We could have the situation where the number of units \(k\) is fixed and we can only increase the sample size.
We can also simulate scenarios where some units collect all data while others did not complete the data collection.
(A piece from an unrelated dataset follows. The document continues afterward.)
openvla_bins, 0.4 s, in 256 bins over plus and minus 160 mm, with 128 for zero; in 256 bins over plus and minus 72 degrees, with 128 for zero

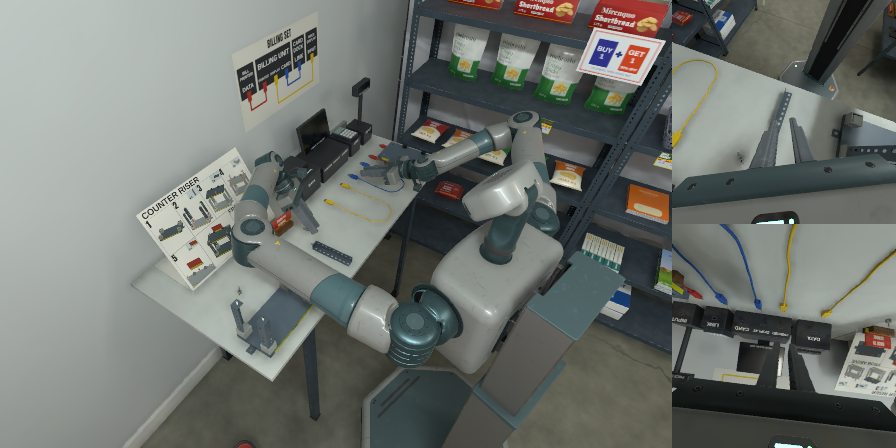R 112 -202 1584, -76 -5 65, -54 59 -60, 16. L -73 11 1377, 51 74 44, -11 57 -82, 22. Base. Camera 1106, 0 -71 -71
Let’s assume that the maximum number of labs is \(10\). How many participants are required assuming a certain amount of heterogeneity?
es <- 0.2
k <- 10
n1 <- n2 <- seq(10, 500, 10)
tau2 <- c(0.01, 0.05, 0.1, 0.2)
sim <- expand_grid(k, es, tau2, n1)
sim$n2 <- sim$n1
sim$vt <- with(sim, 1/n1 + 1/n2)
sim$I2 <- round(with(sim, tau2 / (tau2 + vt)) * 100, 3)
sim$power <- power_meta(sim$es, sim$k, sim$tau2, sim$n1, sim$n2)
ht(sim)
#> # A tibble: 11 × 8
#> k es tau2 n1 n2 vt I2 power
#> <dbl> <dbl> <dbl> <dbl> <dbl> <dbl> <dbl> <dbl>
#> 1 10 0.2 0.01 10 10 0.2 4.76 0.281
#> 2 10 0.2 0.01 20 20 0.1 9.09 0.479
#> 3 10 0.2 0.01 30 30 0.0667 13.0 0.627
#> 4 10 0.2 0.01 40 40 0.05 16.7 0.733
#> 5 10 0.2 0.01 50 50 0.04 20 0.807
#> 6 10 0.2 0.2 450 450 0.00444 97.8 0.288
#> 7 10 0.2 0.2 460 460 0.00435 97.9 0.288
#> 8 10 0.2 0.2 470 470 0.00426 97.9 0.288
#> 9 10 0.2 0.2 480 480 0.00417 98.0 0.288
#> 10 10 0.2 0.2 490 490 0.00408 98 0.288
#> 11 10 0.2 0.2 500 500 0.004 98.0 0.288
With a fixed \(k\), we could reach a plateau even increasing \(n\). This depends also on \(\mu_{\theta}\) and \(\tau^2\).
A special type of multilab studies are the replication projects. There are some paper discussing how to view replication studies as meta-analyses and how to plan them.